Remove or Hide File Extension with .htaccess

A common question I get is how to change or hide file extensions using .htaccess. Apparently search engines prefer “pretty” permalink URL structures over query-strings and file extensions. This is one reason why WordPress provides an SEO-friendly permalink option for URLs; because it is preferred over the default plain query-string based format. From the Permalinks settings screen in the WordPress Admin Area:

WordPress offers you the ability to create a custom URL structure for your permalinks and archives. Custom URL structures can improve the aesthetics, usability, and forward-compatibility of your links.

So rewriting URLs to be more SEO friendly brings many benefits, including better aesthetics, usability, and compatibility of your links. How much impact URL rewriting has on actual search results is open for debate, but either way the benefits are clear. To that end, this tutorial explains two (similar) techniques to help restructure your site’s URLs:

  • How to remove the file extension from URLs (for permalink structure)
  • How to hide or disguise the true extension (by replacing it with another)

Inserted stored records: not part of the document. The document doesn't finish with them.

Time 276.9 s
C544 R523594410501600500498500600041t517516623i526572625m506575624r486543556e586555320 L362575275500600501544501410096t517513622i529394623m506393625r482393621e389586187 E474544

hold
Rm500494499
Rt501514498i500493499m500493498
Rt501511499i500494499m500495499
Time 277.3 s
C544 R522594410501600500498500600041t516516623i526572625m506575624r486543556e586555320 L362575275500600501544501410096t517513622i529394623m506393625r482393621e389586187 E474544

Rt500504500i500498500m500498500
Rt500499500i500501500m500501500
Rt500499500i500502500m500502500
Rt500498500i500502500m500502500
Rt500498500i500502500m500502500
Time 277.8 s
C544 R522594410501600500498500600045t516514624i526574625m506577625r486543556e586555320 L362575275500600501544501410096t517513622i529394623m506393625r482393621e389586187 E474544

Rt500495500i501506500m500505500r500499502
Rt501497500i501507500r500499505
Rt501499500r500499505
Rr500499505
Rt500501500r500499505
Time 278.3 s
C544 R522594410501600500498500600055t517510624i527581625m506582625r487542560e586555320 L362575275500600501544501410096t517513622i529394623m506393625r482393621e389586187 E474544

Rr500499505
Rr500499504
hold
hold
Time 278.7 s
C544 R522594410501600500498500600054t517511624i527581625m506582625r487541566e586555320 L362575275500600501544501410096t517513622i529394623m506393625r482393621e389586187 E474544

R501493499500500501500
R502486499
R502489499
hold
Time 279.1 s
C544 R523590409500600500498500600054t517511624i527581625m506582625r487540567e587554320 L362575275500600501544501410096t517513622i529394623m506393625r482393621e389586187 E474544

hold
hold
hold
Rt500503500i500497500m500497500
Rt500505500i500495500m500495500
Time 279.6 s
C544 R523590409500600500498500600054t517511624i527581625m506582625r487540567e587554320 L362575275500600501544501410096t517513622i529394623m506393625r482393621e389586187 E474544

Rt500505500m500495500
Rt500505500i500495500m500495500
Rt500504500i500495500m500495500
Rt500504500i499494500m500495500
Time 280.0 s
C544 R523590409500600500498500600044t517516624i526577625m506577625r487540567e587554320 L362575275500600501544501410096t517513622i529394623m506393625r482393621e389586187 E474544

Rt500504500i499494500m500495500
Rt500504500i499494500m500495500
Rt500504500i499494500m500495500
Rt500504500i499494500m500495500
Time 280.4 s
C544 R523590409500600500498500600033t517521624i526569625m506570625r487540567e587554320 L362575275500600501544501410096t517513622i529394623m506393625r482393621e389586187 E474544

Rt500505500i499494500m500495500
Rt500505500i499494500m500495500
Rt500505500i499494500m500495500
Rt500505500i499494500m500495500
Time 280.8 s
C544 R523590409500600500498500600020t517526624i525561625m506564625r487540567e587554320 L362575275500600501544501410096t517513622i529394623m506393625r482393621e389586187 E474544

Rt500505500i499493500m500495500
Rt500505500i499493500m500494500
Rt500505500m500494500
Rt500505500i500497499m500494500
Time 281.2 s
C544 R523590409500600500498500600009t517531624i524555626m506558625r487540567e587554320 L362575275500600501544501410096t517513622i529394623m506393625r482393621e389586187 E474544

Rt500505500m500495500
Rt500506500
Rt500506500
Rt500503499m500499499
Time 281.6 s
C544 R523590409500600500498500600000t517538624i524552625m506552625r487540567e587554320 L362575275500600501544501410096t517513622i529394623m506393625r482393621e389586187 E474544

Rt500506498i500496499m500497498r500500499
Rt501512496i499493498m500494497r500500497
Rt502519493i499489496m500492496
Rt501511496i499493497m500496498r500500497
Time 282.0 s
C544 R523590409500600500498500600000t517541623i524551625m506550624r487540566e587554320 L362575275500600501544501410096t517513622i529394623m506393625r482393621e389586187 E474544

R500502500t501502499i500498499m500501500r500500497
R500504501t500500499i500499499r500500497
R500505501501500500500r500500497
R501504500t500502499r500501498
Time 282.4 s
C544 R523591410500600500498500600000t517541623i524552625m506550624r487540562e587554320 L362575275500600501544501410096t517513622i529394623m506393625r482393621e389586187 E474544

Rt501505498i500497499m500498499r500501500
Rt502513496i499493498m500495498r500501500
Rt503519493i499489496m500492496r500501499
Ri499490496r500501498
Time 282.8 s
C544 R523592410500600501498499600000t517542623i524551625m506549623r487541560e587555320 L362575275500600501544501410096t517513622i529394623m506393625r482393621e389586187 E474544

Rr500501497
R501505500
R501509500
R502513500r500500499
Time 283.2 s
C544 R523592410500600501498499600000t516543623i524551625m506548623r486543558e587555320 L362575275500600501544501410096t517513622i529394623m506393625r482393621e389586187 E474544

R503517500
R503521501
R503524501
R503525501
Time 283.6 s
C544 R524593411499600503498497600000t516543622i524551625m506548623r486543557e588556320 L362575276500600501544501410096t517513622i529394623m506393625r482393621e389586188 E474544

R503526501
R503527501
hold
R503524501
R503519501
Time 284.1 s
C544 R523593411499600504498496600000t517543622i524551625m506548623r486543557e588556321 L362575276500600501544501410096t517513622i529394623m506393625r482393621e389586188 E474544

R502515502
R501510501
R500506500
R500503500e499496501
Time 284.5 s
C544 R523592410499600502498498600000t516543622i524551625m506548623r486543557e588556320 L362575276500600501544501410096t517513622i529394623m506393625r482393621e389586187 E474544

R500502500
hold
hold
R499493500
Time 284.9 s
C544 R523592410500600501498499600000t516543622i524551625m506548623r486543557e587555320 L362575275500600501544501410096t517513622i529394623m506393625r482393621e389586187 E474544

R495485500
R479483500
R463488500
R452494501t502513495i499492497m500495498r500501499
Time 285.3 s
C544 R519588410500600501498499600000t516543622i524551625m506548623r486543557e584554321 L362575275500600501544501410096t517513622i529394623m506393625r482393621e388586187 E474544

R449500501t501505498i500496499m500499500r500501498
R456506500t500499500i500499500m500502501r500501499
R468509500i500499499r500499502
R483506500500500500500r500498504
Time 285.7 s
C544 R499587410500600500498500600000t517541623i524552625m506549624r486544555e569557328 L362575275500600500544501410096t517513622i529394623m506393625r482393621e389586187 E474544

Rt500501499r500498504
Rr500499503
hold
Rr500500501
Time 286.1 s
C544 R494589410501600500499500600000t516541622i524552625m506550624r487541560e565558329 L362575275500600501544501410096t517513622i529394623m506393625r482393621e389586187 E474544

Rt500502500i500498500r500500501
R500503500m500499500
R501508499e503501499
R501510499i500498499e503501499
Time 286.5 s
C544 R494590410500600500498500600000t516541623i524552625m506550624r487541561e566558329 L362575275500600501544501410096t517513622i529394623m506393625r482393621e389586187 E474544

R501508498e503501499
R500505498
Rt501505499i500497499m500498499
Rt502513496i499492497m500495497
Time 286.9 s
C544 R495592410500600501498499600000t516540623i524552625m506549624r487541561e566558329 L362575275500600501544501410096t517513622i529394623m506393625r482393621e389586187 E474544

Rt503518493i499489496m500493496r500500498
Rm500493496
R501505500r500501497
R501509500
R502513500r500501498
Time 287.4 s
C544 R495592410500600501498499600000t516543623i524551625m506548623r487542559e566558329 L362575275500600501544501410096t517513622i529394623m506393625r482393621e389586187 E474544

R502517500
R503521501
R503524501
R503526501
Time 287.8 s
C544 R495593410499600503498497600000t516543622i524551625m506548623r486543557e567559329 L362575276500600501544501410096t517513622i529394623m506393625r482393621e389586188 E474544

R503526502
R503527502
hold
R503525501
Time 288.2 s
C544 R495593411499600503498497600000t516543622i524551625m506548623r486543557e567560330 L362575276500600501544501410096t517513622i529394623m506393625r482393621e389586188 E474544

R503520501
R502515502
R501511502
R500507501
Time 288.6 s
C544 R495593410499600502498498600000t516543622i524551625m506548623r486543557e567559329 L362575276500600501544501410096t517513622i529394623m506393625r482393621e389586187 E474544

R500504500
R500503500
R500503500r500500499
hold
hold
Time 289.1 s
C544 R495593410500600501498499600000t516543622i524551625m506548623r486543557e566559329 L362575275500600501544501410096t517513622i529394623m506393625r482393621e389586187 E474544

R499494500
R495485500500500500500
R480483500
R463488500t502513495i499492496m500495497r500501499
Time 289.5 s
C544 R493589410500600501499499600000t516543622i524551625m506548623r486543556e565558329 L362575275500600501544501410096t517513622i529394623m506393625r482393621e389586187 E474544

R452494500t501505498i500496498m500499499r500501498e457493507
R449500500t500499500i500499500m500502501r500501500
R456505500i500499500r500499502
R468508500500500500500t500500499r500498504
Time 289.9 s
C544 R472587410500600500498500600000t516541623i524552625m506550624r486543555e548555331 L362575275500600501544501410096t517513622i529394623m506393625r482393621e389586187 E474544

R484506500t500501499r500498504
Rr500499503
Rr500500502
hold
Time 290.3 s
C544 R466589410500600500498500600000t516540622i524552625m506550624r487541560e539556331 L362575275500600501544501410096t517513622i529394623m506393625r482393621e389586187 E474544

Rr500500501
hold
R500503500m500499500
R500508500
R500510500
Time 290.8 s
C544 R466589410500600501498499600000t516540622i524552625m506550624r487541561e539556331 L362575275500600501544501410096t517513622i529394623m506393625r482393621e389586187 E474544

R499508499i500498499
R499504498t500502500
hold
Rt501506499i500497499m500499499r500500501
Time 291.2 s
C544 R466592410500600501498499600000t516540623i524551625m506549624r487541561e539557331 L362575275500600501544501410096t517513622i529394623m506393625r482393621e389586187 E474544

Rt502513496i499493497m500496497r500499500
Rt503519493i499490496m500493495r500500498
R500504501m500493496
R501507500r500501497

These two techniques open the doors to many possibilities for SEO-friendly permalinks, replacing file extensions, and rewriting URLs in general. These are super useful tools for anyone working on Apache server.


In order to play along with the URI-rewriting adventures, you will need the following:

Here is a guide that explains more about creating .htaccess files. We will be working with the .htaccess file that is located in the public root web directory, for example:


So create that file if it does not already exist, and make sure to lock down its file permissions so that nobody can access the file publicly. If an .htaccess file already exists and contains some existing rules, you may want to test on some other site that has a clean .htaccess file. Best to learn this technique on a clean slab, and then implement on other more complex sites once you understand how it works.

Also keep in mind that the examples provided in this tutorial are kept as simple as possible, for the sake of clarity. They work flawlessly in the ideal simplified case, but will require further adaptation and configuration depending on site complexity, file structure, and other factors. In other words, these techniques give you a starting point for further development according to the specific needs of your site.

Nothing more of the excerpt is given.